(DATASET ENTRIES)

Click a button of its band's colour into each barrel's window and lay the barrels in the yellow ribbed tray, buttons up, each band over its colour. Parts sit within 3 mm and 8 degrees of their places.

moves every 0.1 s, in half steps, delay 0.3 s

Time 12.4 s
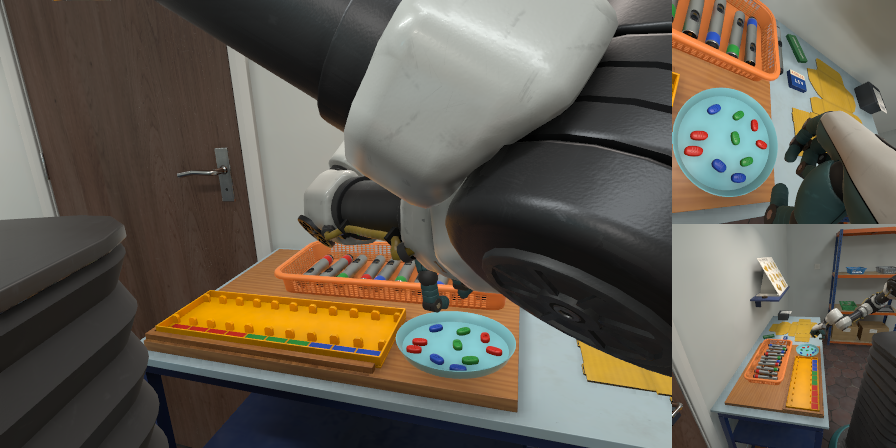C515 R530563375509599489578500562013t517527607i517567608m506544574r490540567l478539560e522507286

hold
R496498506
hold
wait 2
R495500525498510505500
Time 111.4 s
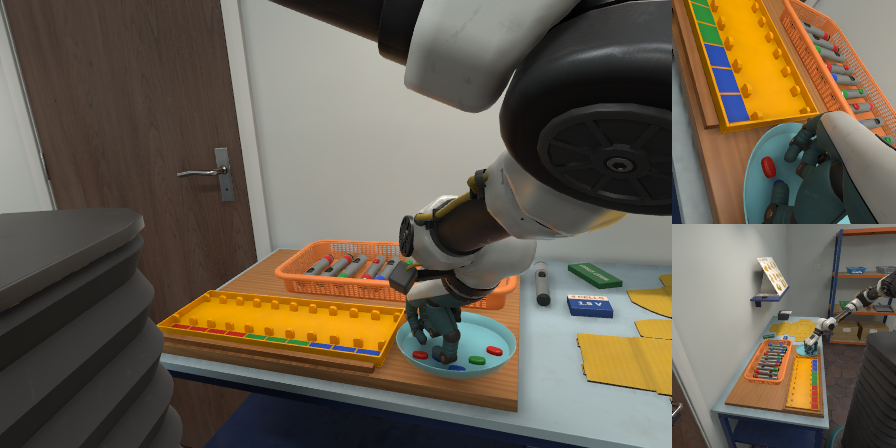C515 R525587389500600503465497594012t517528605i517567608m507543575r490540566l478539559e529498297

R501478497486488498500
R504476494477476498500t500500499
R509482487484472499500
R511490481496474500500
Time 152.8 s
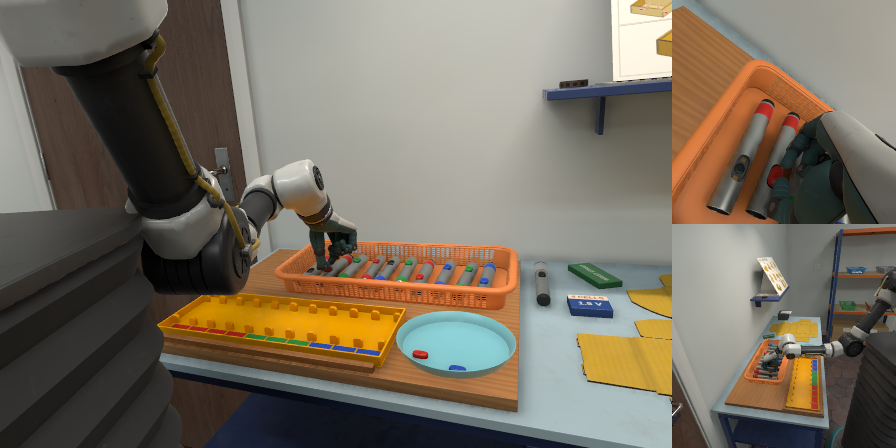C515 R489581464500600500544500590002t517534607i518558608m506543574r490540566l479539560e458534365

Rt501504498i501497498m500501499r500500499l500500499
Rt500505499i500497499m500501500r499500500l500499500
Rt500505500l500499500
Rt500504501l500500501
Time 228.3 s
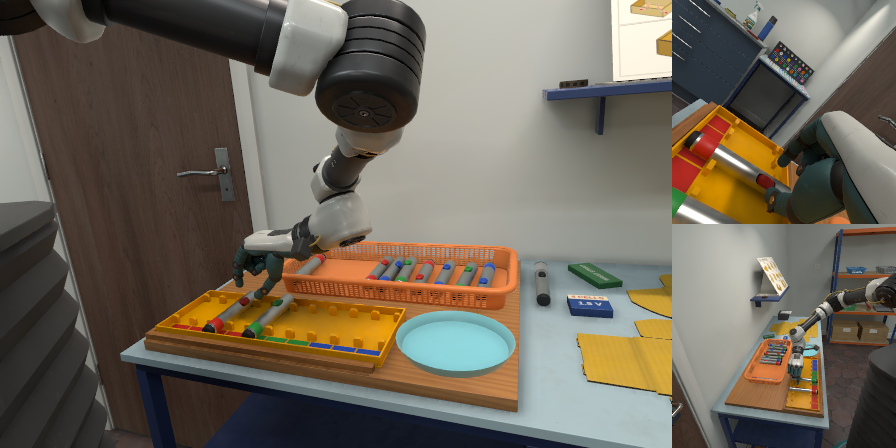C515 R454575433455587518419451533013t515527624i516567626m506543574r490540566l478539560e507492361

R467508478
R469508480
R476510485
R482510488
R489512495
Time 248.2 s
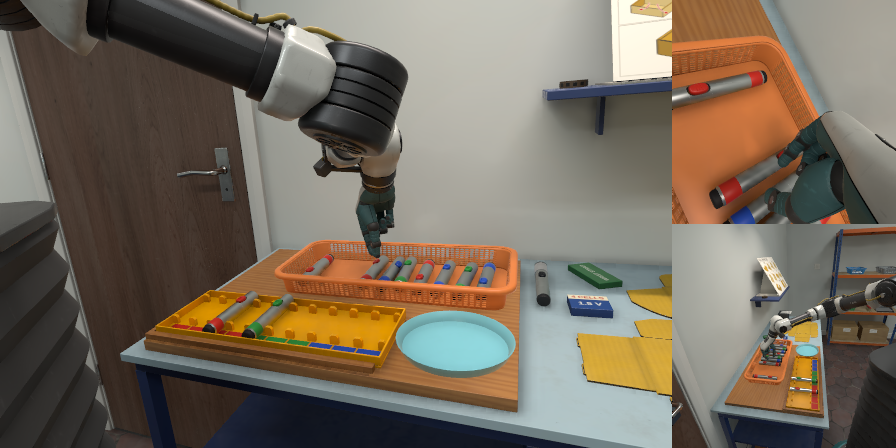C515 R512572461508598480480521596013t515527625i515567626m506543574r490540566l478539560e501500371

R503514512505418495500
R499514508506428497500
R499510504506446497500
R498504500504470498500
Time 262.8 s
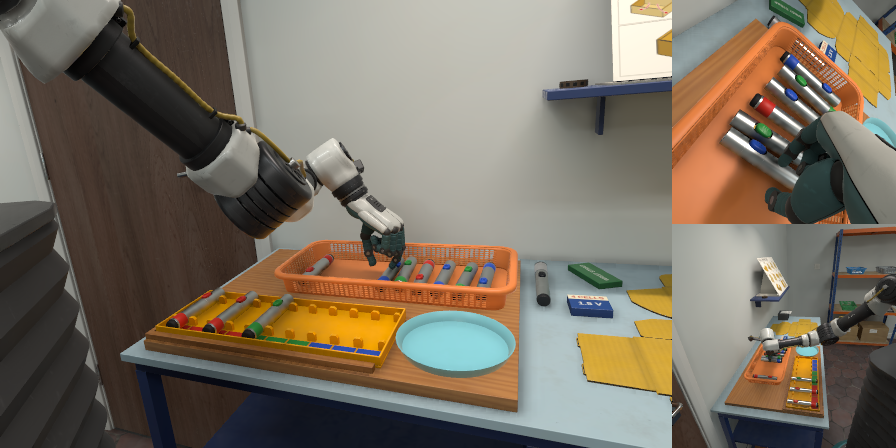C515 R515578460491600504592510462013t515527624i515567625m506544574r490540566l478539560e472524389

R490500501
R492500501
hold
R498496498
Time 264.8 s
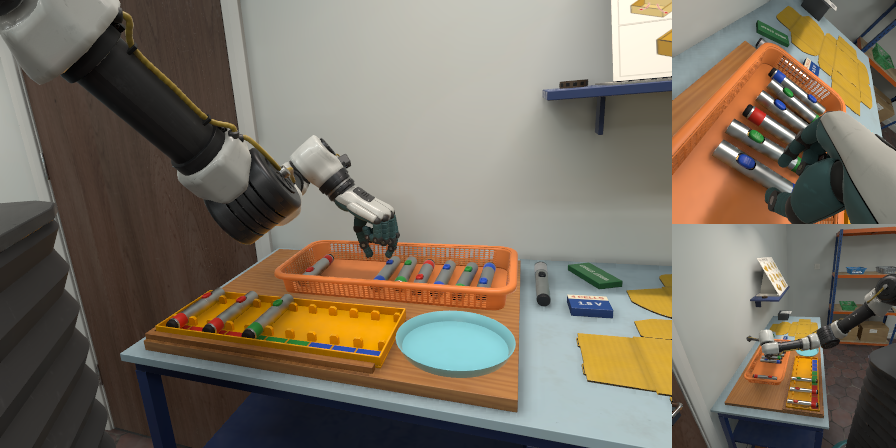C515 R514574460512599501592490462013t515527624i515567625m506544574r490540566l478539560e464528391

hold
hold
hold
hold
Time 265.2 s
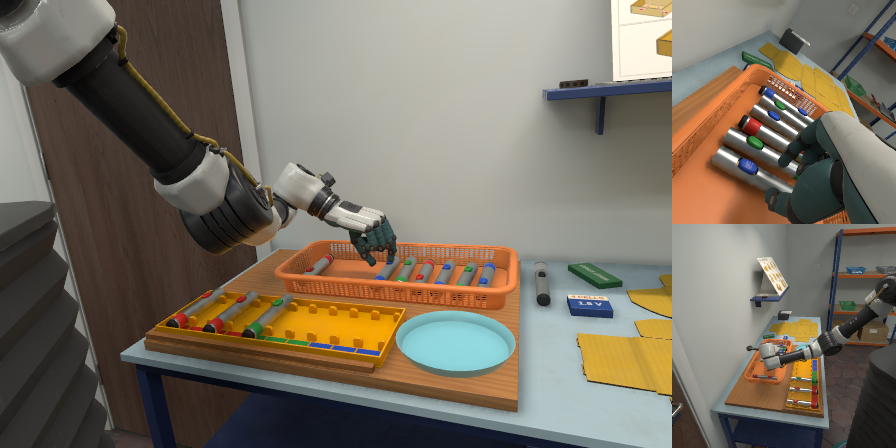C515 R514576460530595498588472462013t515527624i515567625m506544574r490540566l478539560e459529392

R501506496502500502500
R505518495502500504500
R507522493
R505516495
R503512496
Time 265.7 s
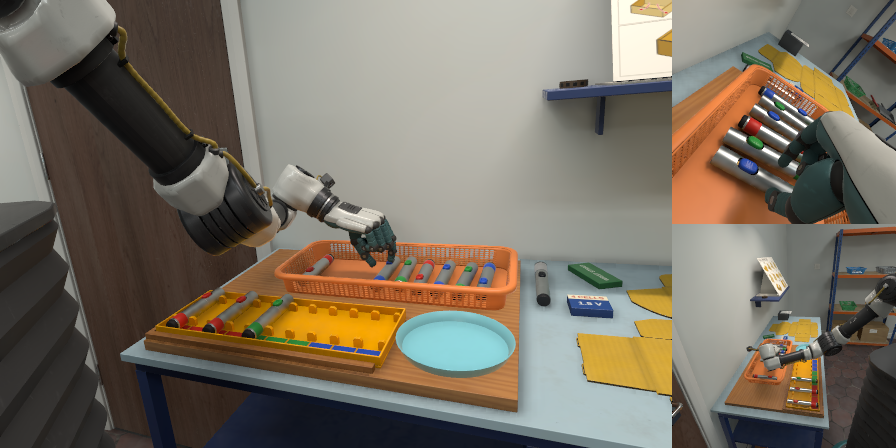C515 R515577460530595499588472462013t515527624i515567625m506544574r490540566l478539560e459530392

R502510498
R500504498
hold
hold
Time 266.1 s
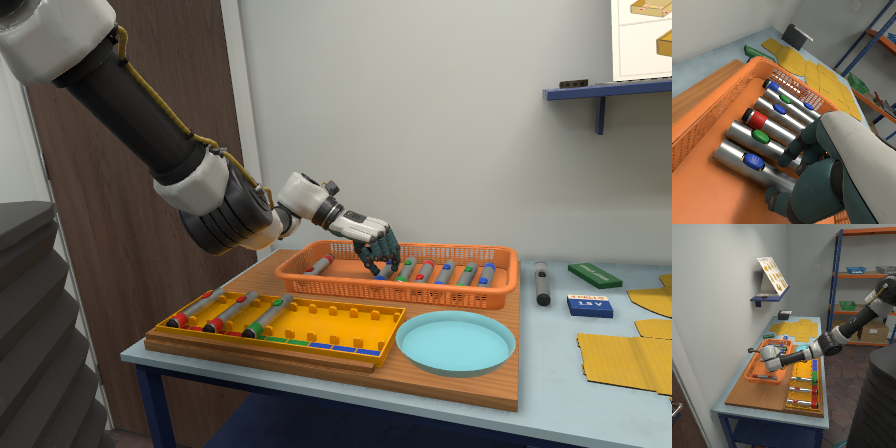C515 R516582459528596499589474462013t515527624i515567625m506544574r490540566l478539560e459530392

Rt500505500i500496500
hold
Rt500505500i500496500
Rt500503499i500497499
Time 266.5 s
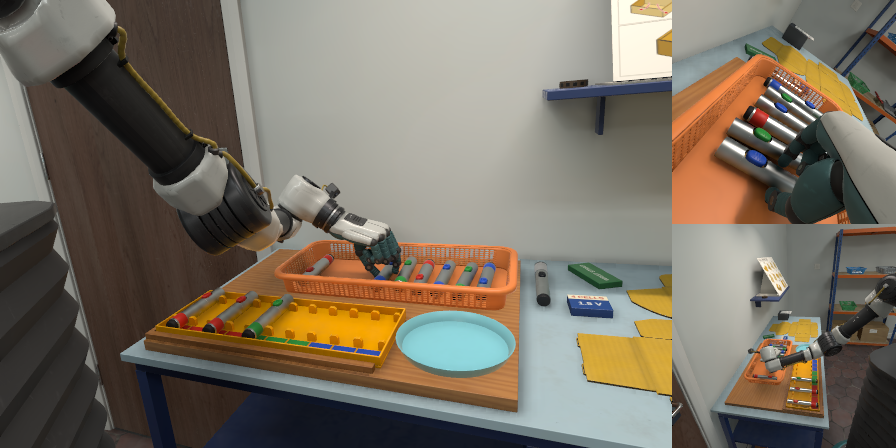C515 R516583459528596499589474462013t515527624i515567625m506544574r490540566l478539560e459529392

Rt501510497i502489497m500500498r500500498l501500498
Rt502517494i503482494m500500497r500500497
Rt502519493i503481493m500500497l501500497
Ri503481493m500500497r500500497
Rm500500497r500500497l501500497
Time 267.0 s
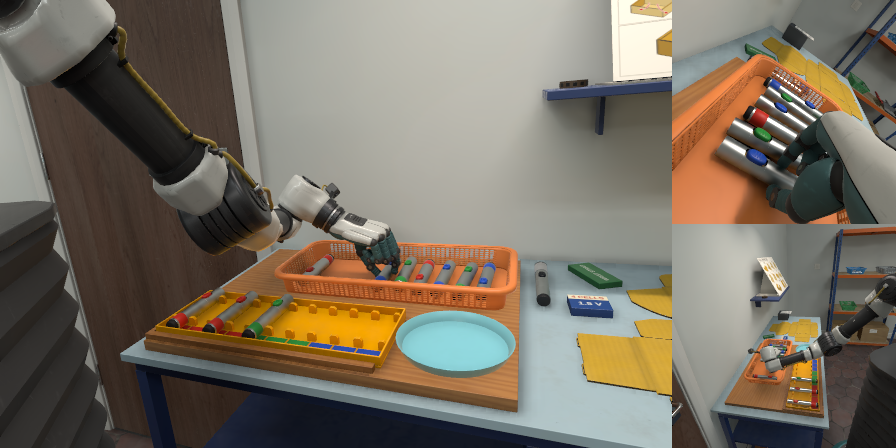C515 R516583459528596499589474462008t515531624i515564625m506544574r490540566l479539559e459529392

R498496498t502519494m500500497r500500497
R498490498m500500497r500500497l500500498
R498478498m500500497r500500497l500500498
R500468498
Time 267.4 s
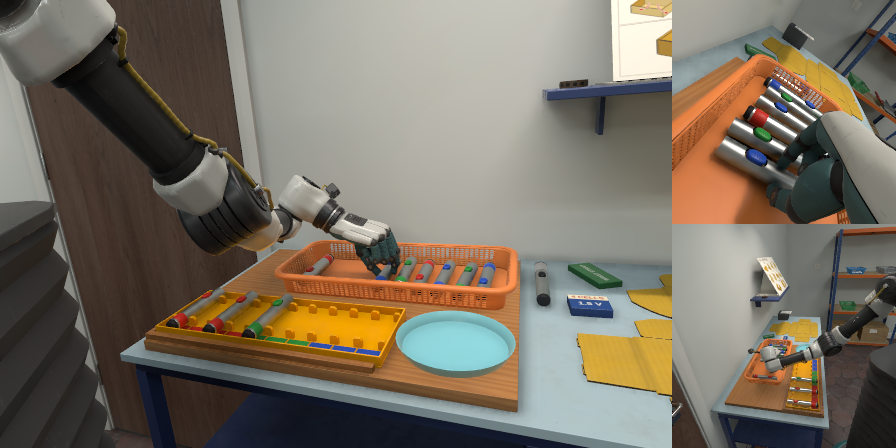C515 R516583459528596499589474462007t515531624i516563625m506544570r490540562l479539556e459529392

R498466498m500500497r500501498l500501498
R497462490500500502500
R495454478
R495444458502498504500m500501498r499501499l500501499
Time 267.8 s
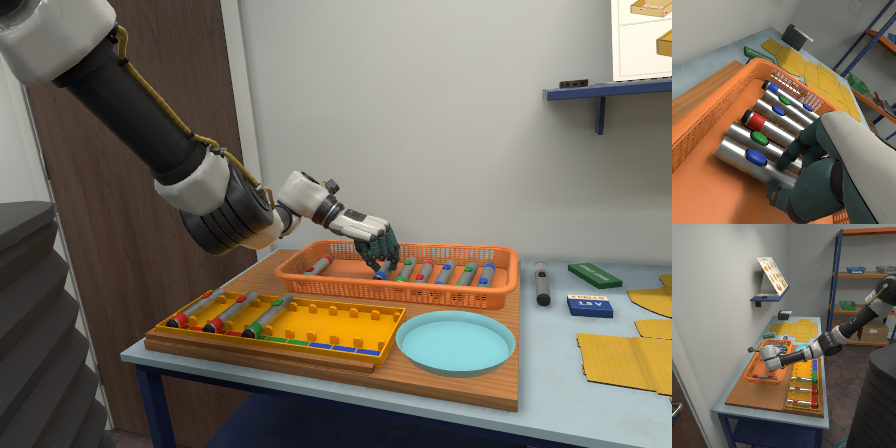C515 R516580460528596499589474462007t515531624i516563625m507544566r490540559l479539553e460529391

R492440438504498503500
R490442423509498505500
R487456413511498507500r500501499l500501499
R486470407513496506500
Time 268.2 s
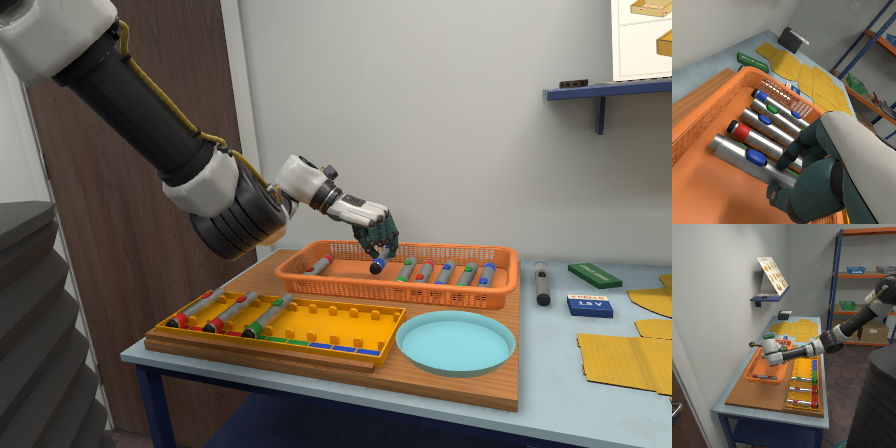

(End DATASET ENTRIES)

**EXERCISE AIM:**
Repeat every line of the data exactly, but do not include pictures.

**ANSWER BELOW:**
Click a button of its band's colour into each barrel's window and lay the barrels in the yellow ribbed tray, buttons up, each band over its colour. Parts sit within 3 mm and 8 degrees of their places.

moves every 0.1 s, in half steps, delay 0.3 s

Time 12.4 s
C515 R530563375509599489578500562013t517527607i517567608m506544574r490540567l478539560e522507286

hold
R496498506
hold
wait 2
R495500525498510505500
Time 111.4 s
C515 R525587389500600503465497594012t517528605i517567608m507543575r490540566l478539559e529498297

R501478497486488498500
R504476494477476498500t500500499
R509482487484472499500
R511490481496474500500
Time 152.8 s
C515 R489581464500600500544500590002t517534607i518558608m506543574r490540566l479539560e458534365

Rt501504498i501497498m500501499r500500499l500500499
Rt500505499i500497499m500501500r499500500l500499500
Rt500505500l500499500
Rt500504501l500500501
Time 228.3 s
C515 R454575433455587518419451533013t515527624i516567626m506543574r490540566l478539560e507492361

R467508478
R469508480
R476510485
R482510488
R489512495
Time 248.2 s
C515 R512572461508598480480521596013t515527625i515567626m506543574r490540566l478539560e501500371

R503514512505418495500
R499514508506428497500
R499510504506446497500
R498504500504470498500
Time 262.8 s
C515 R515578460491600504592510462013t515527624i515567625m506544574r490540566l478539560e472524389

R490500501
R492500501
hold
R498496498
Time 264.8 s
C515 R514574460512599501592490462013t515527624i515567625m506544574r490540566l478539560e464528391

hold
hold
hold
hold
Time 265.2 s
C515 R514576460530595498588472462013t515527624i515567625m506544574r490540566l478539560e459529392

R501506496502500502500
R505518495502500504500
R507522493
R505516495
R503512496
Time 265.7 s
C515 R515577460530595499588472462013t515527624i515567625m506544574r490540566l478539560e459530392

R502510498
R500504498
hold
hold
Time 266.1 s
C515 R516582459528596499589474462013t515527624i515567625m506544574r490540566l478539560e459530392

Rt500505500i500496500
hold
Rt500505500i500496500
Rt500503499i500497499
Time 266.5 s
C515 R516583459528596499589474462013t515527624i515567625m506544574r490540566l478539560e459529392

Rt501510497i502489497m500500498r500500498l501500498
Rt502517494i503482494m500500497r500500497
Rt502519493i503481493m500500497l501500497
Ri503481493m500500497r500500497
Rm500500497r500500497l501500497
Time 267.0 s
C515 R516583459528596499589474462008t515531624i515564625m506544574r490540566l479539559e459529392

R498496498t502519494m500500497r500500497
R498490498m500500497r500500497l500500498
R498478498m500500497r500500497l500500498
R500468498
Time 267.4 s
C515 R516583459528596499589474462007t515531624i516563625m506544570r490540562l479539556e459529392

R498466498m500500497r500501498l500501498
R497462490500500502500
R495454478
R495444458502498504500m500501498r499501499l500501499
Time 267.8 s
C515 R516580460528596499589474462007t515531624i516563625m507544566r490540559l479539553e460529391

R492440438504498503500
R490442423509498505500
R487456413511498507500r500501499l500501499
R486470407513496506500
Time 268.2 s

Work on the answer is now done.